Die Sanierung des Schwimmerbeckens sei eines der größten Projekte in der Leader-Region Aller-Fuhse-Aue, die bisher von der EU gefördert wurden, sagte die Regionalmanagerin der Region Aller-Fuhse-Aue, Gudrun Viehweg. Das Investitionsvolumen beläuft sich brutto auf 330.000 Euro.

Die Genossenschaft will das große Schwimmbassin sanieren, weil von den Wänden immer wieder Fliesen abfallen und vom Boden der Estrich abplatzt. Bei der Sanierung sollen lockere Fliesen und instabile Estrichflächen entfernt, Unebenheiten ausgeglichen und schließlich das Becken mit einer Spezialfolie ausgekleidet werden.

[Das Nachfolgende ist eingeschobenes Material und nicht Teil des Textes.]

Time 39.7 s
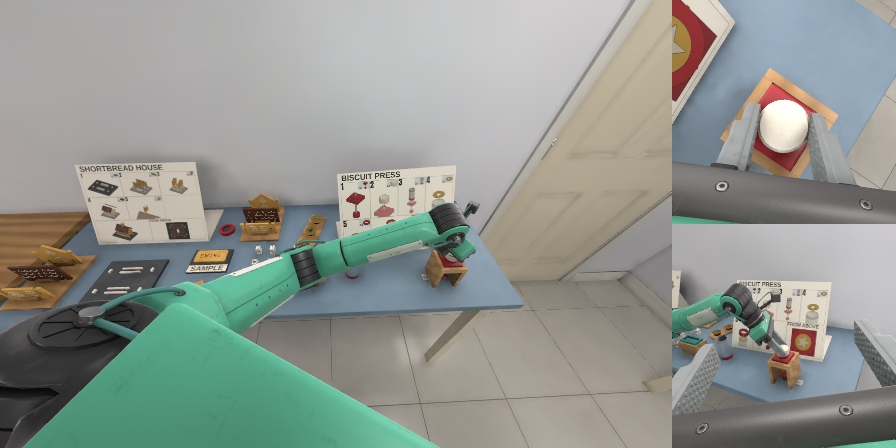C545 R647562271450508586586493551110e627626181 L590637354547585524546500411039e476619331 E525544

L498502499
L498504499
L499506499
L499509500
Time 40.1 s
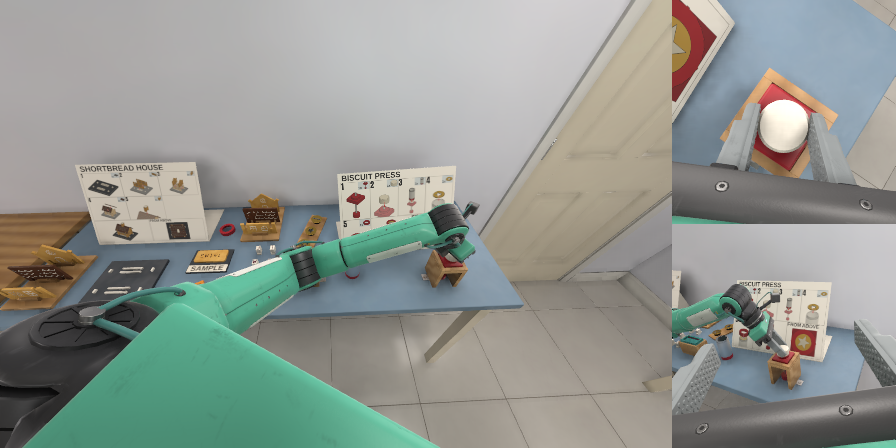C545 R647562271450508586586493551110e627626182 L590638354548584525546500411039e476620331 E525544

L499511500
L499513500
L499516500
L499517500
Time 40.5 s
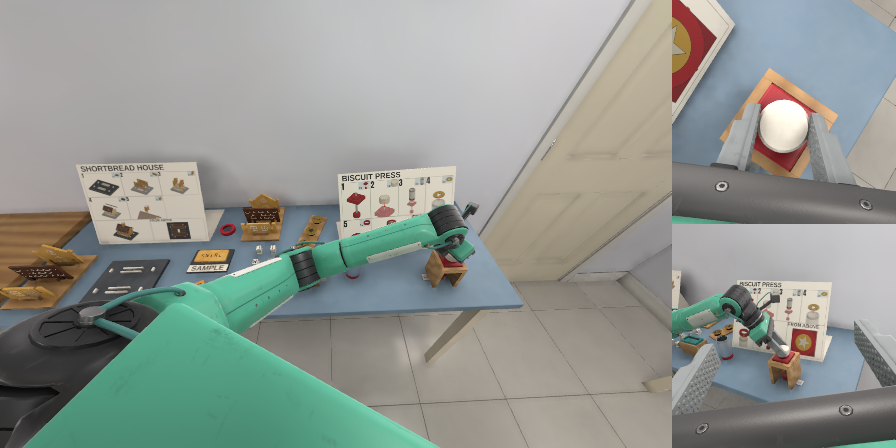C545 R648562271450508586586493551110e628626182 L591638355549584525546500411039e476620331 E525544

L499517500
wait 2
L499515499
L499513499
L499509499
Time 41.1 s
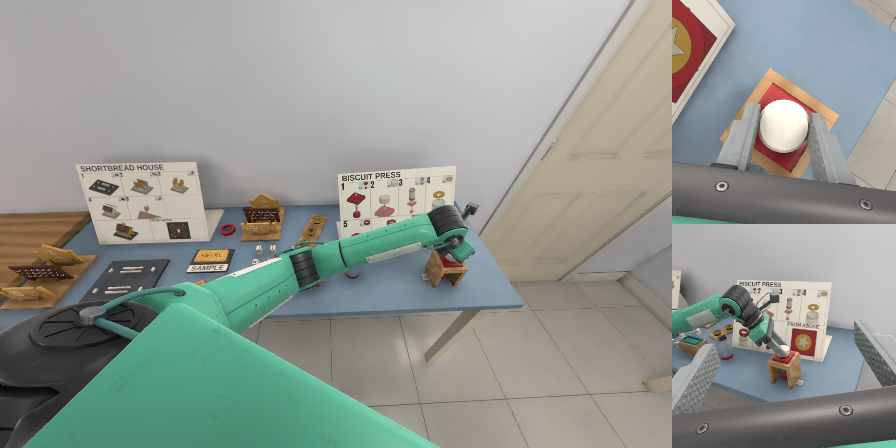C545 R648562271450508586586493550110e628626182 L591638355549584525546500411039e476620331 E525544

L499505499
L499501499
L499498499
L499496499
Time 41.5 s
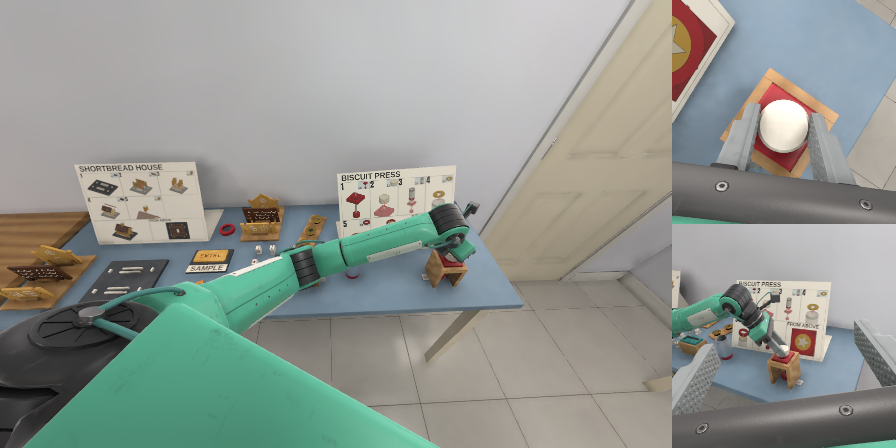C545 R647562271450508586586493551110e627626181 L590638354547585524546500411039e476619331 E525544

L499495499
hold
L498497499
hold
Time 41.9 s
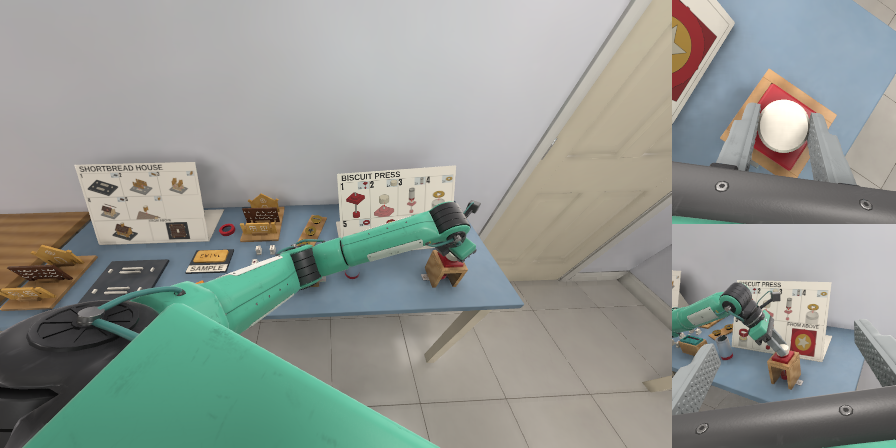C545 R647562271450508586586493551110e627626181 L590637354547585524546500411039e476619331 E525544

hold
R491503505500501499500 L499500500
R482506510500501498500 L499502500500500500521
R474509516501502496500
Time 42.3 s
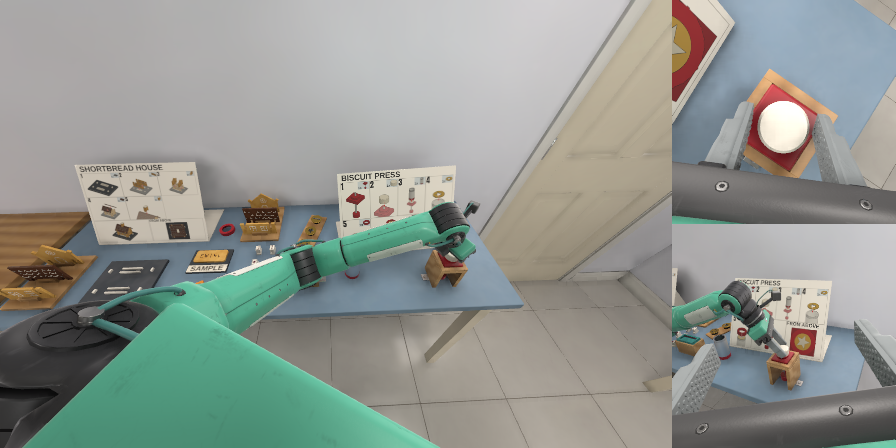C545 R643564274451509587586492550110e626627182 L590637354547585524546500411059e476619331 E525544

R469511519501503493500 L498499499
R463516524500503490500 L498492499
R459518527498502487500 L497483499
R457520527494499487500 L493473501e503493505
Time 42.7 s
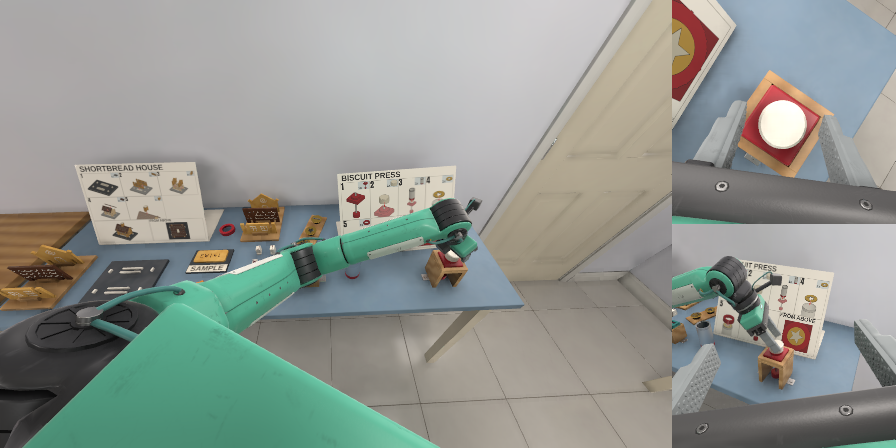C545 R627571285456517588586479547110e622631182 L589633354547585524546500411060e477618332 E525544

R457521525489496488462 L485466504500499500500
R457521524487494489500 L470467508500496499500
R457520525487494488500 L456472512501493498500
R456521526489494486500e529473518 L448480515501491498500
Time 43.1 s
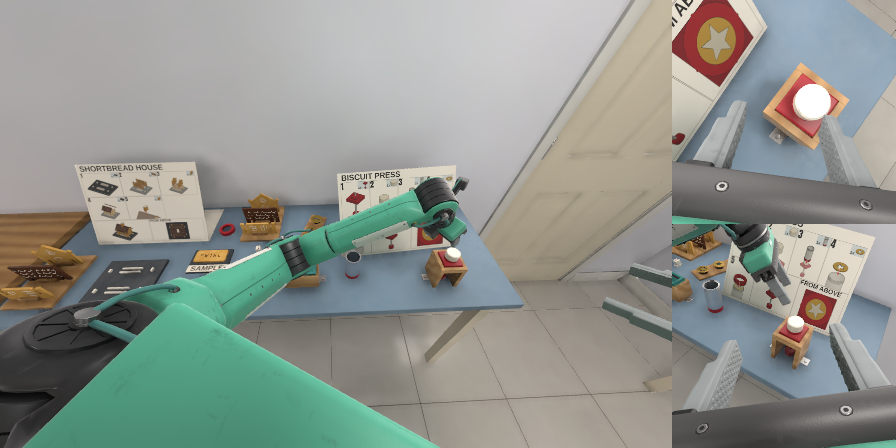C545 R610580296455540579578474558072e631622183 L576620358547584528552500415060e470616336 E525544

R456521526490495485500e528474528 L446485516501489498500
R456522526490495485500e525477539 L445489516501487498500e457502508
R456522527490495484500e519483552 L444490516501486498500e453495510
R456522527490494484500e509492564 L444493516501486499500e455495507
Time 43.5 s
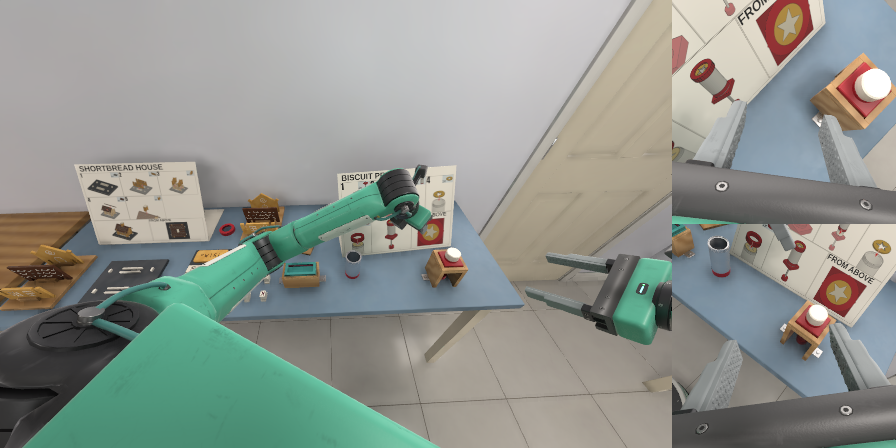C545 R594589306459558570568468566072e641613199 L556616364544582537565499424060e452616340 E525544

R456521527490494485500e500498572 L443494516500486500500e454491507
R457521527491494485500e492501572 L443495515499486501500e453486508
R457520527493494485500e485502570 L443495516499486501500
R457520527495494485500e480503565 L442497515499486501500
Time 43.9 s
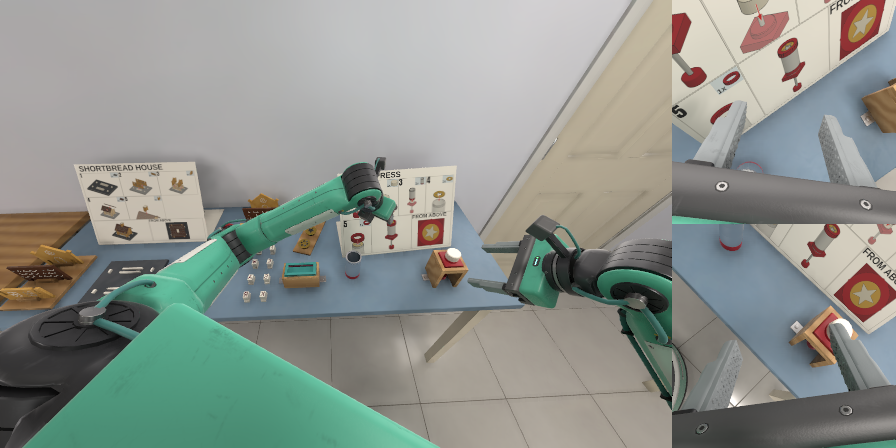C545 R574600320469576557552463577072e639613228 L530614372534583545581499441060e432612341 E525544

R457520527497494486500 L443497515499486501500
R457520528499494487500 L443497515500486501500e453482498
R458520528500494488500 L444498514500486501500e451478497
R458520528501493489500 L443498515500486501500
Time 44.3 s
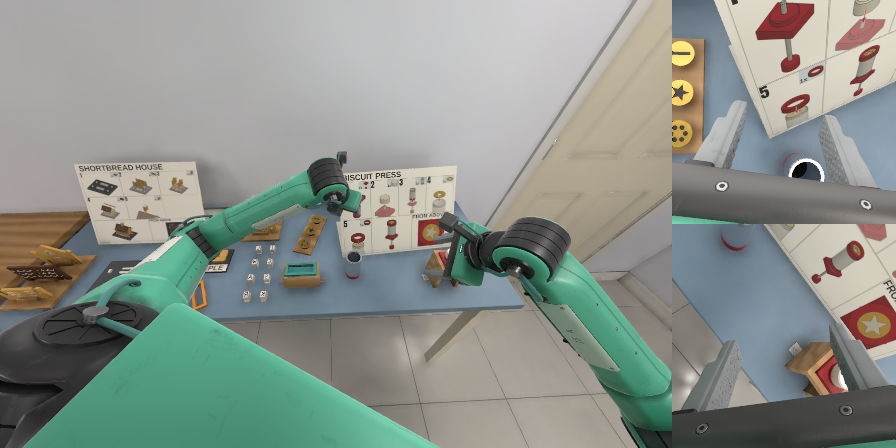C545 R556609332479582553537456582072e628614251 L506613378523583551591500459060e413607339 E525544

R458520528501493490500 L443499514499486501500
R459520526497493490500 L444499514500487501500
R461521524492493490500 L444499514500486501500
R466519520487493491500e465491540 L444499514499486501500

Die Vorbereitungen haben laut Manfred Eberl, Mitglied des Genossenschaftsvorstands, bereits begonnen. "Eine Firma hat Kernbohrungen gemacht und Zugproben genommen, um die Struktur des Betons zu untersuchen", berichtete Eberl. Ein Labor analysiere momentan die Proben. Die Sanierung soll am 4. Oktober unmittelbar nach Ende der Badesaison beginnen. Am 1. Mai 2018 soll das Bad wieder öffnen.

Das entscheidende Wort bei der Zuschussvergabe aus dem Leader-Programm spricht die lokale Aktionsgruppe (LAG) der Region. "Das Projekt ist in der lokalen Aktionsgruppe hoch bewertet worden", sagte Viehweg. Die Genossenschaft habe mit ihrem Motto "Ein Bad von allen für alle" punkten können. Die Badeanstalt habe sich zu einem sozialen Treffpunkt entwickelt, weil dort Veranstaltungen wie Gottesdienste und das Schweinetrogrennen stattfinden. Ein besonderer Aspekt sei gewesen, dass eine gemeinnützige Genossenschaft das Bad betreibe.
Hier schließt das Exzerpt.